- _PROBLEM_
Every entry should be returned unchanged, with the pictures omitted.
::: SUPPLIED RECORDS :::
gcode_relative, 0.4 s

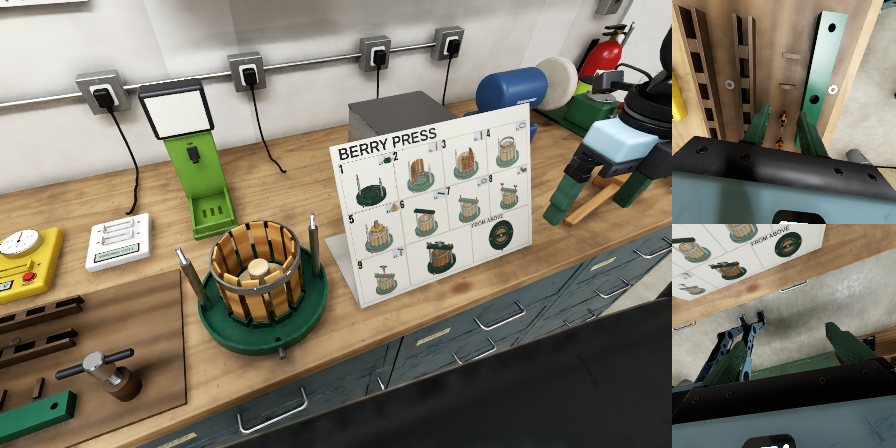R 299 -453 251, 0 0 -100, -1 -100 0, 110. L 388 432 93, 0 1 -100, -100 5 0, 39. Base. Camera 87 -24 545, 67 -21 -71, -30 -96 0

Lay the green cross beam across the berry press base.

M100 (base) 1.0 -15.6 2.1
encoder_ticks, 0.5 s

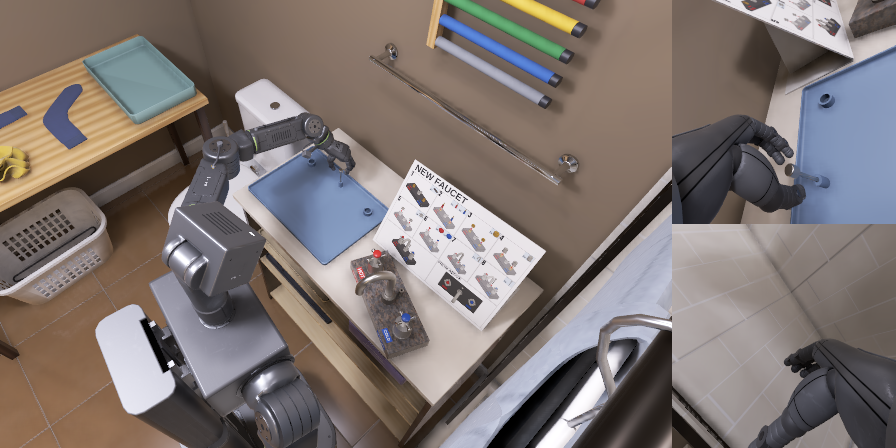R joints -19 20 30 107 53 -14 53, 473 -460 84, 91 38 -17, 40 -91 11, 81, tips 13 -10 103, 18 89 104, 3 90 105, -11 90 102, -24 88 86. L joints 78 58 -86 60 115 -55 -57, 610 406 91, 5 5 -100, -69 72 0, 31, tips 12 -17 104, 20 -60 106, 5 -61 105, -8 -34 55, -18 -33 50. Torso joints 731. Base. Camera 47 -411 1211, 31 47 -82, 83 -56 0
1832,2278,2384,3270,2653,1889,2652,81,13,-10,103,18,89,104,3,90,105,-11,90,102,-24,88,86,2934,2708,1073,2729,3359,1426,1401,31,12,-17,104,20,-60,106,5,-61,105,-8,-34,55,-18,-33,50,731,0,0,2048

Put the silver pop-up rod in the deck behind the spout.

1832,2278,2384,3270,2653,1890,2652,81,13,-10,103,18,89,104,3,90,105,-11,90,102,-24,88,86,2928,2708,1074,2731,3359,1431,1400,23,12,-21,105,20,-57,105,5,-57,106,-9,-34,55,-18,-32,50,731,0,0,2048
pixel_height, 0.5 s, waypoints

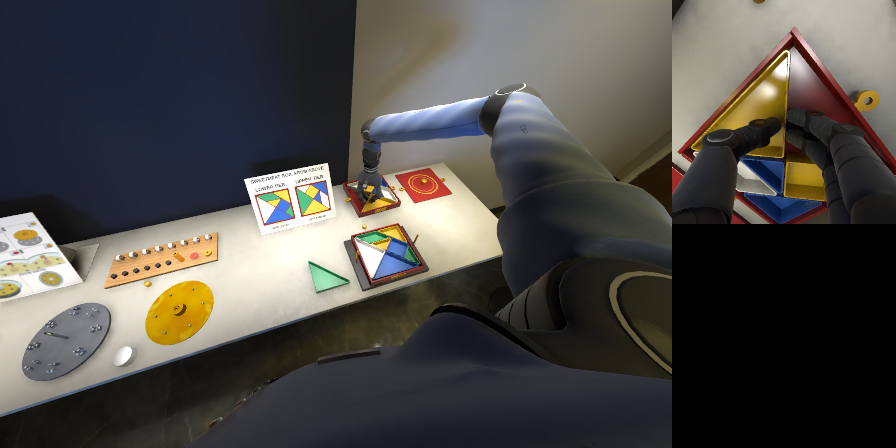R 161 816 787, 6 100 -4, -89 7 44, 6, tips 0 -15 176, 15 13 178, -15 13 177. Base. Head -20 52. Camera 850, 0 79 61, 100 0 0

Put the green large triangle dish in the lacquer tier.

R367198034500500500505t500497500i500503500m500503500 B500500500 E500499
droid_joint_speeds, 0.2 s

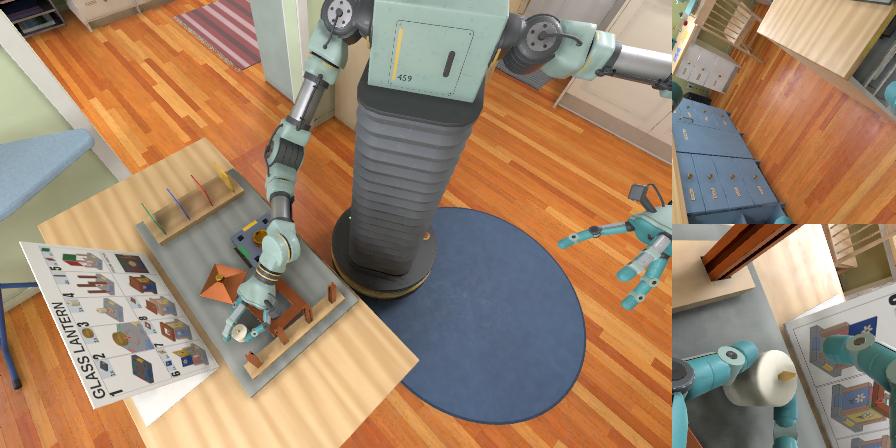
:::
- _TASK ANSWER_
gcode_relative, 0.4 s

R 299 -453 251, 0 0 -100, -1 -100 0, 110. L 388 432 93, 0 1 -100, -100 5 0, 39. Base. Camera 87 -24 545, 67 -21 -71, -30 -96 0

Lay the green cross beam across the berry press base.

M100 (base) 1.0 -15.6 2.1
encoder_ticks, 0.5 s

R joints -19 20 30 107 53 -14 53, 473 -460 84, 91 38 -17, 40 -91 11, 81, tips 13 -10 103, 18 89 104, 3 90 105, -11 90 102, -24 88 86. L joints 78 58 -86 60 115 -55 -57, 610 406 91, 5 5 -100, -69 72 0, 31, tips 12 -17 104, 20 -60 106, 5 -61 105, -8 -34 55, -18 -33 50. Torso joints 731. Base. Camera 47 -411 1211, 31 47 -82, 83 -56 0
1832,2278,2384,3270,2653,1889,2652,81,13,-10,103,18,89,104,3,90,105,-11,90,102,-24,88,86,2934,2708,1073,2729,3359,1426,1401,31,12,-17,104,20,-60,106,5,-61,105,-8,-34,55,-18,-33,50,731,0,0,2048

Put the silver pop-up rod in the deck behind the spout.

1832,2278,2384,3270,2653,1890,2652,81,13,-10,103,18,89,104,3,90,105,-11,90,102,-24,88,86,2928,2708,1074,2731,3359,1431,1400,23,12,-21,105,20,-57,105,5,-57,106,-9,-34,55,-18,-32,50,731,0,0,2048
pixel_height, 0.5 s, waypoints

R 161 816 787, 6 100 -4, -89 7 44, 6, tips 0 -15 176, 15 13 178, -15 13 177. Base. Head -20 52. Camera 850, 0 79 61, 100 0 0

Put the green large triangle dish in the lacquer tier.

R367198034500500500505t500497500i500503500m500503500 B500500500 E500499
droid_joint_speeds, 0.2 s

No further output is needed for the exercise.